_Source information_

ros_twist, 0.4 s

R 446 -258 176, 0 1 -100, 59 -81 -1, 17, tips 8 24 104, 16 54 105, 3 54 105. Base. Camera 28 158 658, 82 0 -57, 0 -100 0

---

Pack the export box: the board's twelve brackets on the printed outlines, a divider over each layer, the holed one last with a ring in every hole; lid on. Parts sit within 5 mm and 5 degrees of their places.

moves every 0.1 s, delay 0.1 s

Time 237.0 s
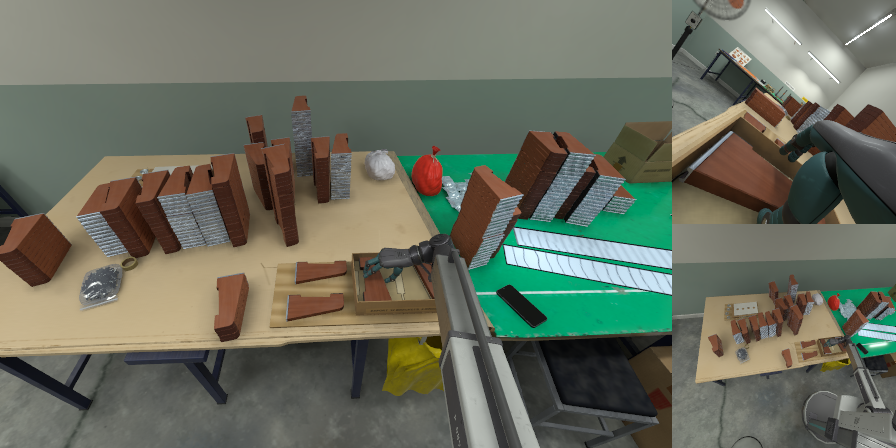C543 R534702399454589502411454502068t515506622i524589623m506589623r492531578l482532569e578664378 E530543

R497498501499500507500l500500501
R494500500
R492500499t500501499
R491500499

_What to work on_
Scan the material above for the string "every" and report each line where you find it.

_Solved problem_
Pack the export box: the board's twelve brackets on the printed outlines, a divider over each layer, the holed one last with a ring in every hole; lid on. Parts sit within 5 mm and 5 degrees of their places.
moves every 0.1 s, delay 0.1 s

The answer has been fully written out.